Crecí viendo jugar al Hulleras de Sabero, el equipo de la empresa minera de mi pueblo, que
competía desde su modestia (muchos de los jugadores eran mineros) contra los grandes equipos de
la región: la Cultural Leonesa, la Ponferradina, el Salamanca…, y desde entonces guardo ese punto
de romanticismo que me hace pensar que el fútbol es un deporte y un juego y no un negocio en
manos de constructores y de grupos de poder no siempre atentos a cumplir las normas. Por eso
simpatizo con esos clubes que luchan contra los grandes sin importarles la diferencia de
presupuestos y en especial con aquellos de trayectorias heroicas como el Numancia de Soria o el
Deportivo de La Coruña (que pasó de ganar la Liga a bajar a Segunda B), aunque, puesto a elegir uno,
me decanto por el único con vocación de descenso que conozco en un mundo en el que todos
quieren ganar: el Titánico de Laviana. Debiéndole el nombre al buque que naufragó el año en el que
se creó el equipo, parece claro que lo suyo no era competir por grandes títulos...

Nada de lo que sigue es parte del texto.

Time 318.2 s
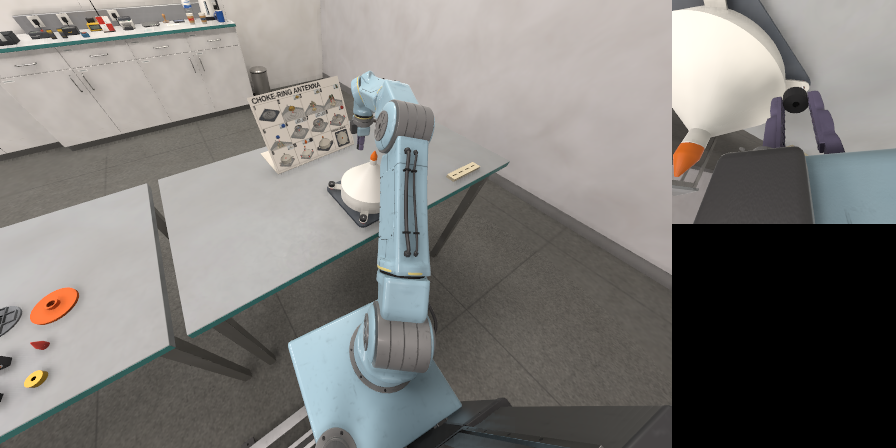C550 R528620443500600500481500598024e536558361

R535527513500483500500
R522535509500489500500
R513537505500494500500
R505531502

A los que nos gusta el fútbol nos entristece cada vez más el grado de mercantilización de un juego
que ya no se rige por los principios del deporte sino por los de la economía. Sabemos que el fútbol
mueve mucho dinero, que los jugadores son megaestrellas que cobran fortunas auténticas y que
detrás del juego hay muchos intereses escondidos, pero queremos seguir creyendo que al final el
balón es el que manda y no todos esos que manejan el negocio, unos a cara descubierta y otros
moviendo los hilos desde despachos que no conocemos. El problema es que de un tiempo acá
(desde que las televisiones comenzaron a controlar el juego), el fútbol se ha convertido en el
vellocino de oro, no de los aficionados de siempre, esos que se divierten y sufren con sus equipos,
sino de todos los especuladores y negociantes del mundo, que han visto en él un modo fácil de hacer
dinero y, a la vez, una plataforma para sus otros negocios, incluso para influir políticamente en su
entorno. Nadie duda de que hoy el presidente de algún equipo tiene más poder que el del Gobierno
y hay agentes de futbolistas que mueven más dinero que muchas multinacionales. El problema es
que, como en la película de Los hermanos Marx en el Oeste, el negocio del fútbol se ha convertido
en un tren cuyos vagones hay que quemar para que continúe andando y el combustible ha
empezado a escasear, en parte por la voracidad de quienes viajan en ese tren, en parte porque la
pandemia de covid lo ha hecho descarrilar de pronto. Como sucediera con la inmobiliaria, la burbuja
del fútbol ha estallado de repente y amenaza con dejar muchos cadáveres en el camino, el primero
de ellos el del Barcelona, que ha tenido que dejar marcharse a su megaestrella Messi porque ya no
puede pagarle el sueldo. Todo indica que no será el único club de fútbol al que le saltarán las
costuras ante el estallido de una burbuja que todos sabían que se iba a producir porque el
crecimiento eterno no existe. Ahora lo que queda es lamentarse y culpar al maestro armero de lo
que sucede, que es lo mejor que se puede hacer cuando la gallina de los huevos de oro deja de
ponerlos. Para el fútbol el tiempo del romanticismo ya pasó.